A Labor of Love



As a columnist, I see it as my job to ponder some of society's greatest problems, and, if possible, offer up solutions.

One of the most confounding issues of the 20th and 21st centuries has been teenage pregnancy. The authorities have tried everything from social disapproval of all things sexual to openly teaching sex education in public classrooms. Nothing seems to work.

Of course, I have the answer: All we have to do is invent a device that gives someone a short, but memorable taste of what labor pain is like. Strap it to teens the minute they hit puberty and trigger it to go off every time they contemplate so much as a smooch. This will discourage all sexual activity until they are say… 85 or so. Indeed, not only will this solve the issue of teenage pregnancy, but possibly overpopulation as well.

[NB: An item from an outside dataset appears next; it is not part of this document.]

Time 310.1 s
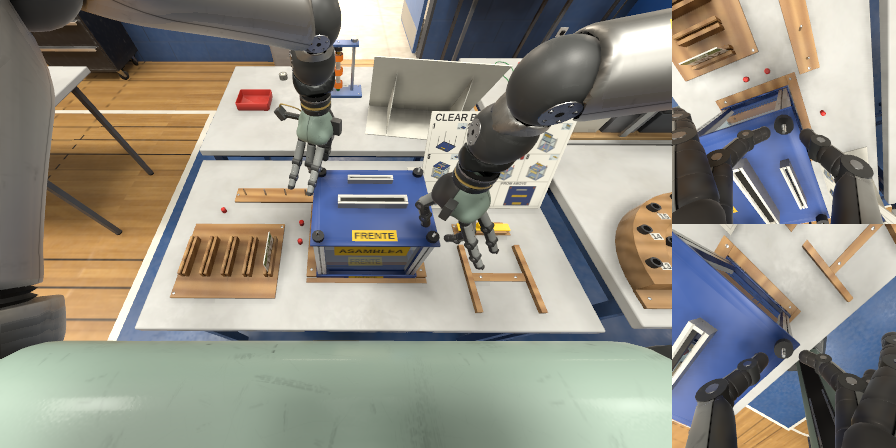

Yes, as you may have guessed, I recently gave birth — a lovely baby boy named Tiernan, who showed up weighing 8 lbs, 7 oz.

The experience has taught me many things. For example, I now know why the mother-child bond is so strong and so powerful. This is because after giving birth:

1) Both of you are tired, sore and confused, and you blame each other for this.

2) Both of you are wearing pads and diapers.

3) Neither of you has a belly button, yours having disappeared in pregnancy and his not showing yet.

I also now realize that childbirth is not the private, personal experience of a select few medical professionals and your immediate family, like they show on TV.

In fact, at any given moment, either during labor or in the hours afterward when you're desperately trying to recover, you will be visited by: the obstetrician, the labor and delivery nurses, the janitor, the food tray lady, the postpartum nurses (never the same one twice), the pediatrician, the blood sample person for you, the empty food tray lady, the janitor, the ministry of health official asking you for the spelling of your child's name when you can't even remember your own, the blood sample person for your child (whom you would maim for making your baby cry if only you could get up off the bed) and, yes, once again, the janitor.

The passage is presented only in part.